— A Fiat 500X engine fire lawsuit has been tossed by the judge after he ruled the law requires an expert opinion which the lawsuit doesn't have, though the plaintiffs argue the opposite.
The Fiat 500X engine fire lawsuit was filed by Michelle Baker and Cody Berta who purchased a used 2016 Fiat 500X crossover SUV in 2018 when the vehicle had about 48,000 miles on it.
On July 11, 2020, the Fiat SUV caught fire in the driveway at about 5:50 a.m and the fire spread to house. Berta says he had “only been out of the vehicle for about 15 or 20 minutes before the fire.” The fire department put out the fire but the Fiat 500X was destroyed.
The plaintiffs contacted Fiat Chrysler which inspected the SUV, but due to the fire damage FCA found, “the information at hand would not permit us to associate the fire with a manufacturing or assembly error.”

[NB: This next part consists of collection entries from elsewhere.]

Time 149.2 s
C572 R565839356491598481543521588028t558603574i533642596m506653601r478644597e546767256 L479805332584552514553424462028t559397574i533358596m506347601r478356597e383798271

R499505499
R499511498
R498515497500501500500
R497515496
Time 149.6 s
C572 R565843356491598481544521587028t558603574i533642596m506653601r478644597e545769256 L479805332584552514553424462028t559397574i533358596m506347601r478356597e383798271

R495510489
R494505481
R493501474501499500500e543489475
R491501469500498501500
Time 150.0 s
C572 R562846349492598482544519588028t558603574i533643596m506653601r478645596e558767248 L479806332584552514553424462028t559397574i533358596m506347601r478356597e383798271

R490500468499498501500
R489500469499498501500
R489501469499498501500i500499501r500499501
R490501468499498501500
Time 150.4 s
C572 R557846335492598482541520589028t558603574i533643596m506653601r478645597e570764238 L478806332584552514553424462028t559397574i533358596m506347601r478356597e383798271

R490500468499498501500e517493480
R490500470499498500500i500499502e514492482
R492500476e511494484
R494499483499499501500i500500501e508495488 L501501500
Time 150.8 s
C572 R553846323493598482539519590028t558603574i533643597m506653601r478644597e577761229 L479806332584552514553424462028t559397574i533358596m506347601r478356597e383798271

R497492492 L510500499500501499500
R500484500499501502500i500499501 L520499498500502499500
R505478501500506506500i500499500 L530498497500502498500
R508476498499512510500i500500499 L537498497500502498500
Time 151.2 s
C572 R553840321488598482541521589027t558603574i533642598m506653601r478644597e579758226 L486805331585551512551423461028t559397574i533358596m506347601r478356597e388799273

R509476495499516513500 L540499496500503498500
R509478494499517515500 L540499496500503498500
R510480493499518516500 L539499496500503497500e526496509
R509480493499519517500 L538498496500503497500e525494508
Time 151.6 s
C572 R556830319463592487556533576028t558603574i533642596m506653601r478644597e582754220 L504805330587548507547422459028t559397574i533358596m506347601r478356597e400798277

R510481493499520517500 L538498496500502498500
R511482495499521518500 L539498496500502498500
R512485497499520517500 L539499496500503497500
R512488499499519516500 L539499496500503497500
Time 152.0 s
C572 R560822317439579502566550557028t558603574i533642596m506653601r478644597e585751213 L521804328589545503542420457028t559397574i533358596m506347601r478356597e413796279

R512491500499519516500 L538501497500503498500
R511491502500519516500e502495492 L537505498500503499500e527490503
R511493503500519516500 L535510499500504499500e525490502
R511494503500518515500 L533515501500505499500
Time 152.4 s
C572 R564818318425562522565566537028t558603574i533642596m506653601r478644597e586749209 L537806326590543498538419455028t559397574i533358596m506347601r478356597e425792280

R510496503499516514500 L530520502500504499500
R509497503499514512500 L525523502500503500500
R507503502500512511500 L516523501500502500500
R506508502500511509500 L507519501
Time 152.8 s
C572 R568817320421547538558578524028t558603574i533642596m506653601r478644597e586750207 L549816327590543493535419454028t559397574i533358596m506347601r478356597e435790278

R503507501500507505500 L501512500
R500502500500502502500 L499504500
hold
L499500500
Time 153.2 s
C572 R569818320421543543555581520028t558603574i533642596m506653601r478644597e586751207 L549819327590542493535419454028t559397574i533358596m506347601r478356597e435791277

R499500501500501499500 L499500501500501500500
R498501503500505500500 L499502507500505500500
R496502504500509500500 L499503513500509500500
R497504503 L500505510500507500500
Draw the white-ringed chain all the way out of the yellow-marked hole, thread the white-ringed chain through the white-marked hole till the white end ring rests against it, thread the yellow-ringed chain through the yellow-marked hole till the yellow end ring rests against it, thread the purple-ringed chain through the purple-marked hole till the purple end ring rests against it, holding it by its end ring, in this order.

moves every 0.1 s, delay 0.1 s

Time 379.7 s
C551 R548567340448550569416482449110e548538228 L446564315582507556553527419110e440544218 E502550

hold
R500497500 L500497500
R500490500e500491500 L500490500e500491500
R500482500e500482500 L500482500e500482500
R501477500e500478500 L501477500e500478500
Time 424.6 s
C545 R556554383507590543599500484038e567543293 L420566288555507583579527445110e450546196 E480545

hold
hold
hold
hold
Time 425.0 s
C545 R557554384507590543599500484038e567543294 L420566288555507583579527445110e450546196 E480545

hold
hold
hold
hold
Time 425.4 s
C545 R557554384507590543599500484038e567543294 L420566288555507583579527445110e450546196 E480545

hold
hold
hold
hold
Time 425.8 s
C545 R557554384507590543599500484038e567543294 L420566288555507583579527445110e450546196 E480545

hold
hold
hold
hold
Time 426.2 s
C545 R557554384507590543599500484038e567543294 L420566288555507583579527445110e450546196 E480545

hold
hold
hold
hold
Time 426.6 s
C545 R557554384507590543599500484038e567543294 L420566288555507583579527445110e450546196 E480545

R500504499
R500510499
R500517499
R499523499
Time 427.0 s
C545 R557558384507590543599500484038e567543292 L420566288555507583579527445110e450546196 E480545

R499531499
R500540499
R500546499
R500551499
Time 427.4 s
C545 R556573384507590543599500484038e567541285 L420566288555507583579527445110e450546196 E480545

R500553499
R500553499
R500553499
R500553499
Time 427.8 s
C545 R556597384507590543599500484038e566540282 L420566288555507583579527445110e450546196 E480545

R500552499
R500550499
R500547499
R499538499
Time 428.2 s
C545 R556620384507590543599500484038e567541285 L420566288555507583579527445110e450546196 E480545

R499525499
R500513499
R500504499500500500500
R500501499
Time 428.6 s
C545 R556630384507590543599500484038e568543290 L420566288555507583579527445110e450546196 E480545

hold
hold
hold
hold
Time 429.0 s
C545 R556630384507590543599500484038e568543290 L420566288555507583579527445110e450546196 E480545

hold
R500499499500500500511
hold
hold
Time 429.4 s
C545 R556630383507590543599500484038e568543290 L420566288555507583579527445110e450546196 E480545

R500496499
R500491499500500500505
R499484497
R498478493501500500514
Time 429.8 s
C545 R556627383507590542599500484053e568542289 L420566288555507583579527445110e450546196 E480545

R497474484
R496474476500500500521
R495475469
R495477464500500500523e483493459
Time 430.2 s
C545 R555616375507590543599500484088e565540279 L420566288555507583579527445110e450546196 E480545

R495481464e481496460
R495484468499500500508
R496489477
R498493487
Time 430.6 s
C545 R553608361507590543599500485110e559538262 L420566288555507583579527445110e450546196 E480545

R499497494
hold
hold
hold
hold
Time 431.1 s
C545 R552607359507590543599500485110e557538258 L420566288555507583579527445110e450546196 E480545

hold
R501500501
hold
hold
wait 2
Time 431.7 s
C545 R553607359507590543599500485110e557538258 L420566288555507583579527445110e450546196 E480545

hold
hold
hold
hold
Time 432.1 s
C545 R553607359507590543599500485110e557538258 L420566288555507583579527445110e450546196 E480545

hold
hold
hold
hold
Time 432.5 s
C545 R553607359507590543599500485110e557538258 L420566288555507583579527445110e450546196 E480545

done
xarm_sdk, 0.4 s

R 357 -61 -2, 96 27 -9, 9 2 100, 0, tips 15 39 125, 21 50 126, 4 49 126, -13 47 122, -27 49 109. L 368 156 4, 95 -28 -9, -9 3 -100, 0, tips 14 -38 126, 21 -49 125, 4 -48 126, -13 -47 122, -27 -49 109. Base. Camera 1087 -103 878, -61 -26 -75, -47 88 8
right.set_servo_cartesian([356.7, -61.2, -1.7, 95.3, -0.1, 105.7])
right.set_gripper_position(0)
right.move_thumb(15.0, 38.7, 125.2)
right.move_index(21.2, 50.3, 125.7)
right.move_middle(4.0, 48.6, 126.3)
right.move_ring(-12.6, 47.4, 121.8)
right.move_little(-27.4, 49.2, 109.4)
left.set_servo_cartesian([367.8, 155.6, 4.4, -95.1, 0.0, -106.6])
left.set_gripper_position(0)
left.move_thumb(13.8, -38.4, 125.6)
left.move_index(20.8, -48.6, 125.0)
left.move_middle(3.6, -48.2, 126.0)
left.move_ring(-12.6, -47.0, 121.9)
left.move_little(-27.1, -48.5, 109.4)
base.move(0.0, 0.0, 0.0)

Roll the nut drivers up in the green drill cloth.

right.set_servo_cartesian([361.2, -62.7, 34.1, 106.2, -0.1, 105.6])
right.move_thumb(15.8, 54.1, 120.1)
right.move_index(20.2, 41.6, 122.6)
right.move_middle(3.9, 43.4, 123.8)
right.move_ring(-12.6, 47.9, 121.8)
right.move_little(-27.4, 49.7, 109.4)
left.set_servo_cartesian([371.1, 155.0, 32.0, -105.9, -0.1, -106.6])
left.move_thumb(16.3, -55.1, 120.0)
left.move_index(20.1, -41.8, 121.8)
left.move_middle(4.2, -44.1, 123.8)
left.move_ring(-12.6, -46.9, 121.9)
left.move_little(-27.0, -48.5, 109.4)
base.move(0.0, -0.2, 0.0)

The lawsuit mentions how after the fire, Chrysler mailed the plaintiffs “Customer Satisfaction Notice W80” about how the SUV could suffer from a “low oil condition” that could cause the SUV to stall unless it was repaired. The repairs would be performed for free.
The plaintiffs disposed of the Fiat 500X four months after the fire, then sued Chrysler alleging that some sort of engine defect caused the 2016 Fiat 500X engine to catch fire.
The plaintiffs filed the engine fire lawsuit alleging three counts: a “design defect,” “manufacturing defect” and “breach of warranty.”
The plaintiffs seek damages for "medical expenses, pain and suffering, mental anguish, permanent injuries, disfigurement, lost wages, and extensive property damage to Plaintiffs’ house and personal vehicle—as well as punitive damages."
Judge Corey Landon Maze says the plaintiffs cannot prove any of their claims without proving what caused the fire. Without proof of the cause, they cannot prove the fire resulted from a design defect (Count 1), a manufacturing defect (Count 2), nor can they prove FCA breached some part of a warranty (Count 3).
According to FCA, the lawsuit is doomed because the plaintiffs offer no expert opinion about what caused the fire. The judge agrees that Alabama law requires expert testimony to prove such a vehicle defect.
The plaintiffs assert the fire chief is the expert of the case, and he allegedly reported the fire, “began in the engine of Defendants’ Fiat 500X,” specifically “the engine compartment.”
FCA responded that the plaintiffs never disclosed the fire chief as an expert and even if they had, the chief clearly said he could not determine what caused the fire because the Fiat 500X was destroyed by the fire.
In the official incident report, the fire chief said the cause of the vehicle fire, “was undetermined [due] to the extensive fire damage.”
According to the judge, the plaintiffs disclosed no experts by the deadline and no expert depositions were taken.
And the judge says the fire chief could not legally offer an expert opinion because the law requires expert testimony to be “based on sufficient facts or data.”
"But Chief Macoy says in the incident report that 'what cause[d] the car to catch on fire was undetermined [due] to the extensive fire damage.' In other words, Plaintiffs’ proposed expert admits that he lacks 'sufficient facts or data,' to opine on the cause of the fire. So Plaintiffs cannot offer Chief Macoy’s narrative as an expert opinion on causation." — Judge Corey Maze
However, the plaintiffs claim the case should still move forward based on pictures of the 2016 Fiat 500X after the fire. (See above)
"The photographs taken of the automobile at issue in this action clearly display for any lay witness and/or jury to reasonably conclude that the engine of the automobile at issue in this action was the source of the fire at issue, because the engine wholly and completely burned to nothing but ashes, while the remainder of the automobile at issue in this action remained intact, albeit unmistakably and significantly fire damaged."
The judge didn't buy that argument.
"But lay pictures are not expert testimony, which is required given the nature of the alleged defect in a technical product. Plaintiffs’ failure to offer expert testimony that explains why their SUV caught fire dooms their case." — Judge Maze
The Fiat 500X engine fire lawsuit was filed in the U.S. District Court for the Northern District of Alabama (Eastern Division): Michelle Baker, et al., v. Fiat Chrysler Automobiles US LLC.